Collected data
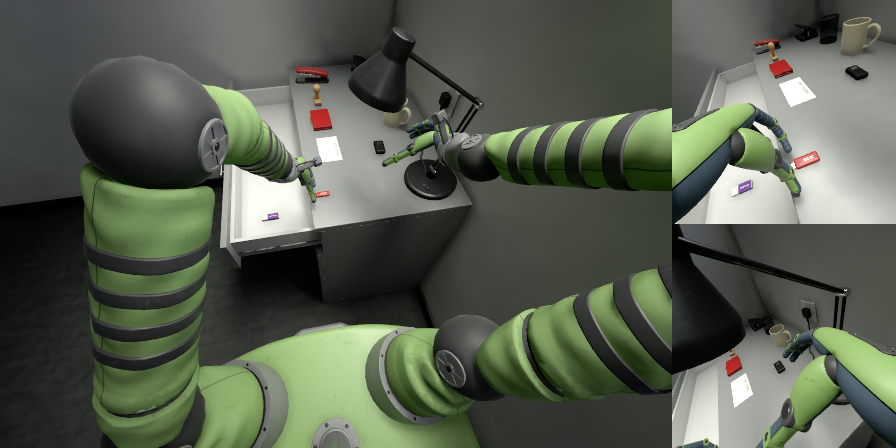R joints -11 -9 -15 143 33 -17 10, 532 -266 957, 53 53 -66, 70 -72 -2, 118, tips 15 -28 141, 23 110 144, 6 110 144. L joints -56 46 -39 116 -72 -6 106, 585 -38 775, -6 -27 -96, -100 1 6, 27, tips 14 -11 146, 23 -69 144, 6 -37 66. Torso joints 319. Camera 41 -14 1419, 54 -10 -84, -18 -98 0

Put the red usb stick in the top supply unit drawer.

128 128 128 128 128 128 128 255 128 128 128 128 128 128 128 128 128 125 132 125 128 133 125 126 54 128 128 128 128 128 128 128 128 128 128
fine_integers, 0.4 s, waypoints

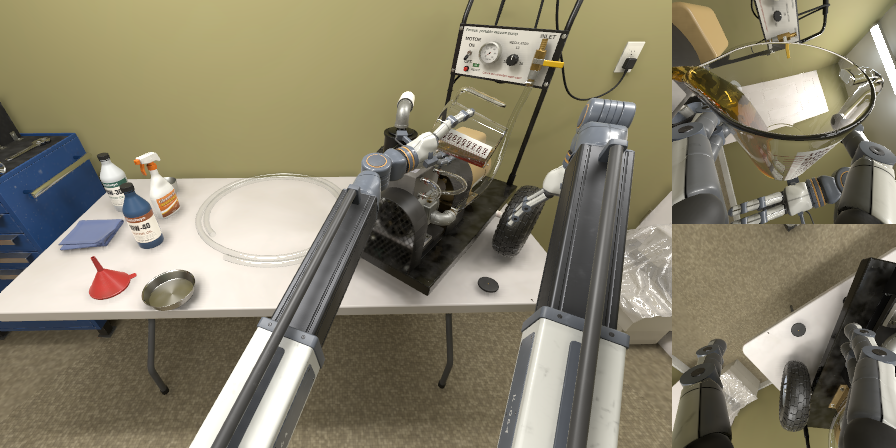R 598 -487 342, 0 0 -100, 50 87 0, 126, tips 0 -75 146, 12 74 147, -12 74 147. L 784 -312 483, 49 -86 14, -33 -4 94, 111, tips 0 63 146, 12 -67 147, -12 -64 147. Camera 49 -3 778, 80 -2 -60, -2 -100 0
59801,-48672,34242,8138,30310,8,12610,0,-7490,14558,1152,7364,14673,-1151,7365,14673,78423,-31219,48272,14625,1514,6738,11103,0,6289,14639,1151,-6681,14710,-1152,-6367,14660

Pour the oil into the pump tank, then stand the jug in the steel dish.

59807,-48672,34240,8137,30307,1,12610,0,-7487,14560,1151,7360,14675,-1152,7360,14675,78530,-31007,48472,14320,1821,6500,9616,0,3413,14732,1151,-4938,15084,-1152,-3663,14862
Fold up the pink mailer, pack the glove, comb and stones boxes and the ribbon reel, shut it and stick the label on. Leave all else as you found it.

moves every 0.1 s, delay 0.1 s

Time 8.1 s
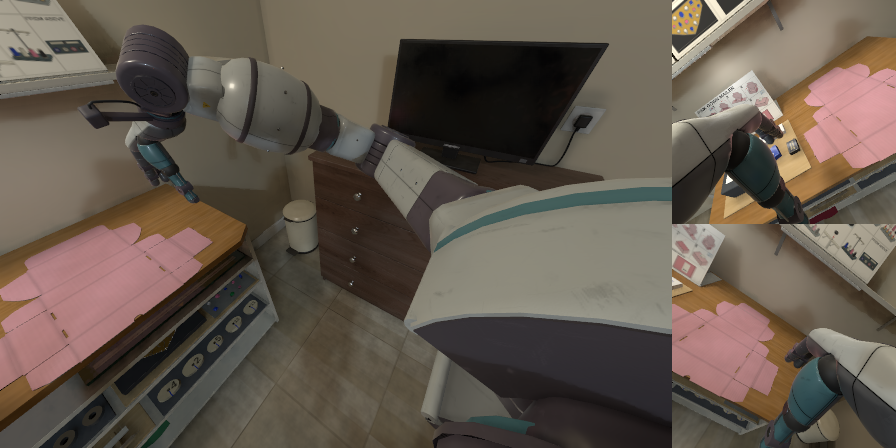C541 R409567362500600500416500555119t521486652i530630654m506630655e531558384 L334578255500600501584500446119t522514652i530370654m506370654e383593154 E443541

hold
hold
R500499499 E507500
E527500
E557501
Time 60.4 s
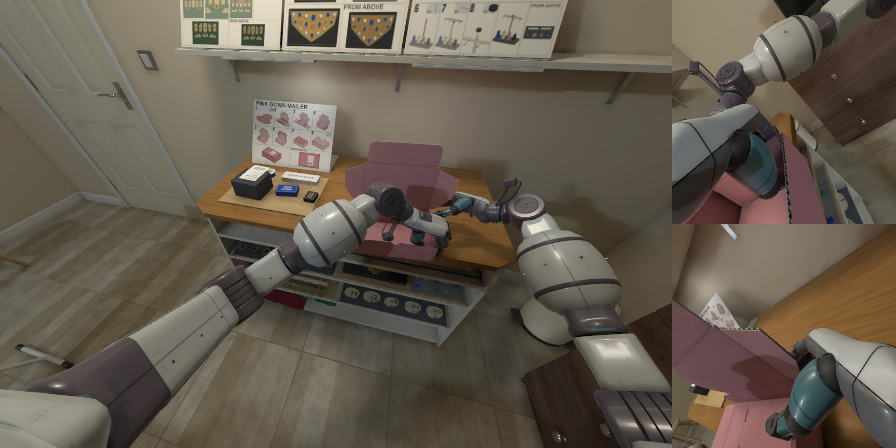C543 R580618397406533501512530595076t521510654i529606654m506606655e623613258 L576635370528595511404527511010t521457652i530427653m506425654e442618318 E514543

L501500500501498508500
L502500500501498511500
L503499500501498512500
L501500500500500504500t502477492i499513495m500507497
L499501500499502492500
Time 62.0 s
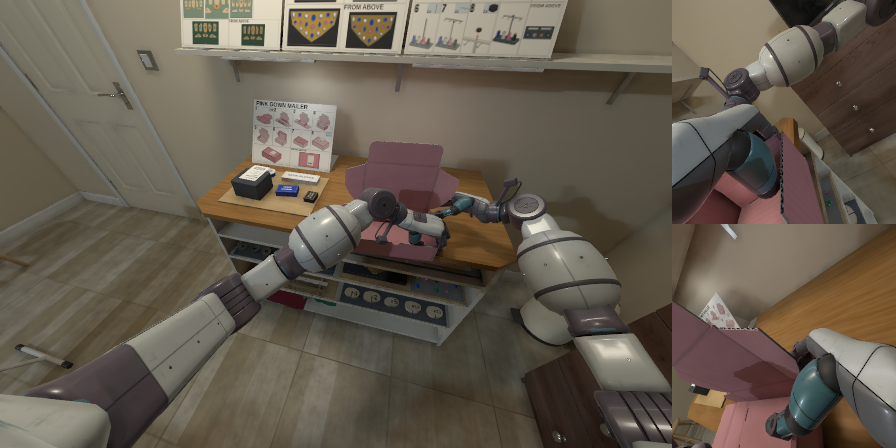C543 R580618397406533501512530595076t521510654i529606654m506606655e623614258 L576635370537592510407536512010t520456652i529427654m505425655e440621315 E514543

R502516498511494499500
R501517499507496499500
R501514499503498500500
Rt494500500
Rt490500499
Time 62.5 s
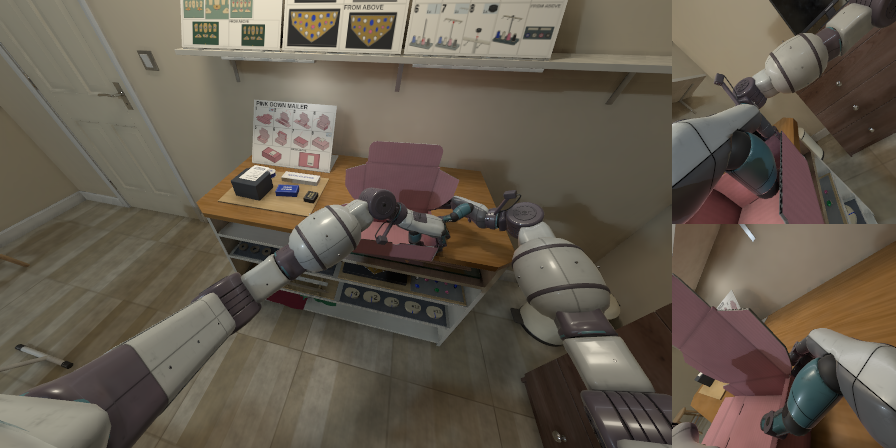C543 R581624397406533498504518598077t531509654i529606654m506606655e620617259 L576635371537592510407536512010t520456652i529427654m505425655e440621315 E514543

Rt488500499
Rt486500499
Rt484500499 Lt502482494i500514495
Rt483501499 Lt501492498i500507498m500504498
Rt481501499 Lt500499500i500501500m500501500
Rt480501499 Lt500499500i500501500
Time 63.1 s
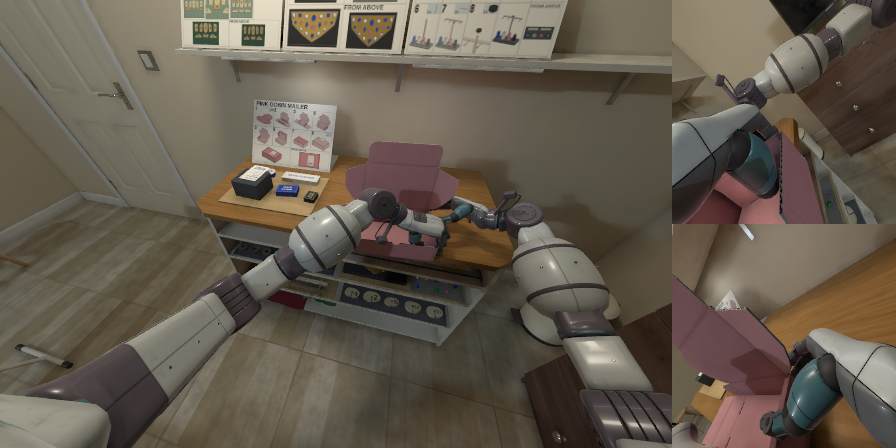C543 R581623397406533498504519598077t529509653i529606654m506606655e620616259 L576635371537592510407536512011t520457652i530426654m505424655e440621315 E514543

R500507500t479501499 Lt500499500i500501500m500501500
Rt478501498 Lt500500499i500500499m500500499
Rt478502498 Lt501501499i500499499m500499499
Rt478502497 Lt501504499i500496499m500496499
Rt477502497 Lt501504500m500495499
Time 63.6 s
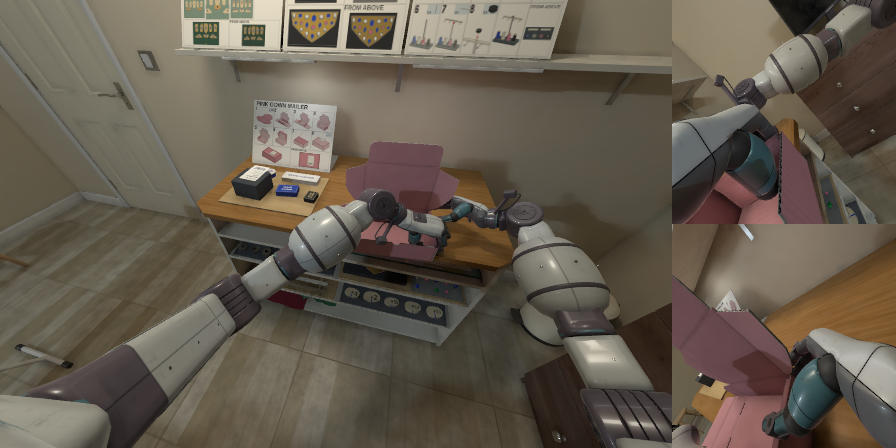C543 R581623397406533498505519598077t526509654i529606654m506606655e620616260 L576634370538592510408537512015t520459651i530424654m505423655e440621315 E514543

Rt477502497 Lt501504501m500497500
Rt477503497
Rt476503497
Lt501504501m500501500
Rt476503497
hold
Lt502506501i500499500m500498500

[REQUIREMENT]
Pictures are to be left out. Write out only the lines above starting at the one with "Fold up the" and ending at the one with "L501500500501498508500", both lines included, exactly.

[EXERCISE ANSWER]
Fold up the pink mailer, pack the glove, comb and stones boxes and the ribbon reel, shut it and stick the label on. Leave all else as you found it.

moves every 0.1 s, delay 0.1 s

Time 8.1 s
C541 R409567362500600500416500555119t521486652i530630654m506630655e531558384 L334578255500600501584500446119t522514652i530370654m506370654e383593154 E443541

hold
hold
R500499499 E507500
E527500
E557501
Time 60.4 s
C543 R580618397406533501512530595076t521510654i529606654m506606655e623613258 L576635370528595511404527511010t521457652i530427653m506425654e442618318 E514543

L501500500501498508500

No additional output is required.